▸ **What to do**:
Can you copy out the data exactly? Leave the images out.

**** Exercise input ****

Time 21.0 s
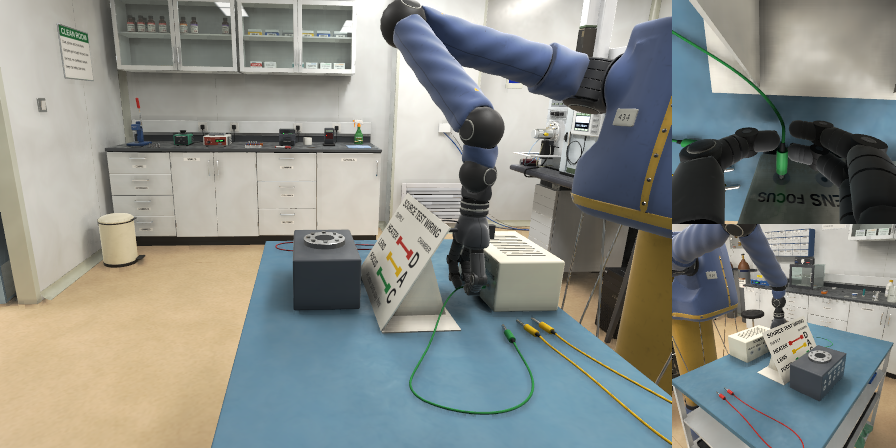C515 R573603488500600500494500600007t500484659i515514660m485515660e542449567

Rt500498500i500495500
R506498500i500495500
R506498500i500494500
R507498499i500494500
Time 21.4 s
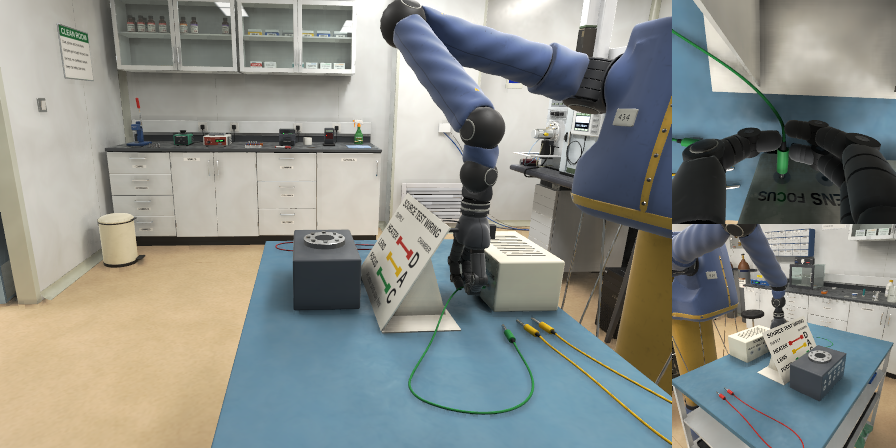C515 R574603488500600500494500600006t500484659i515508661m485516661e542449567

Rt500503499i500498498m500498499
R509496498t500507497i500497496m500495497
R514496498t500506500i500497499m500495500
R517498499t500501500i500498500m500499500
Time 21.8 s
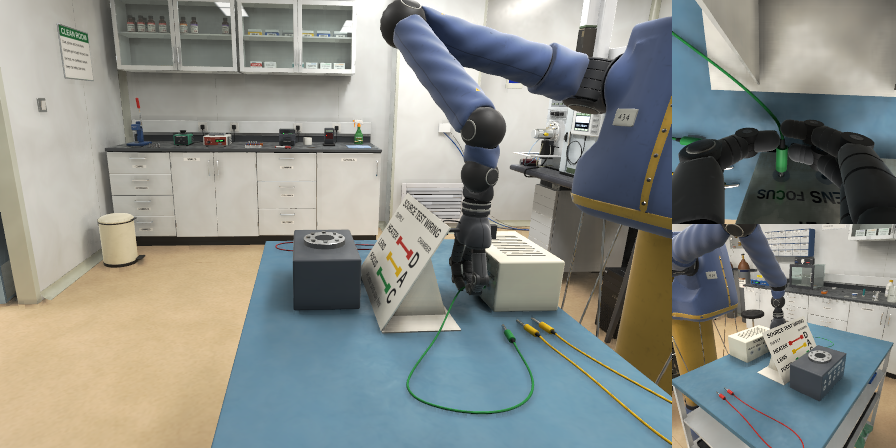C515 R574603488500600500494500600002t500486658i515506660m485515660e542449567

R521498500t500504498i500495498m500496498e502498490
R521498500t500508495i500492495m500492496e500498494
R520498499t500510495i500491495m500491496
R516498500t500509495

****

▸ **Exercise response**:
Time 21.0 s
C515 R573603488500600500494500600007t500484659i515514660m485515660e542449567

Rt500498500i500495500
R506498500i500495500
R506498500i500494500
R507498499i500494500
Time 21.4 s
C515 R574603488500600500494500600006t500484659i515508661m485516661e542449567

Rt500503499i500498498m500498499
R509496498t500507497i500497496m500495497
R514496498t500506500i500497499m500495500
R517498499t500501500i500498500m500499500
Time 21.8 s
C515 R574603488500600500494500600002t500486658i515506660m485515660e542449567

R521498500t500504498i500495498m500496498e502498490
R521498500t500508495i500492495m500492496e500498494
R520498499t500510495i500491495m500491496
R516498500t500509495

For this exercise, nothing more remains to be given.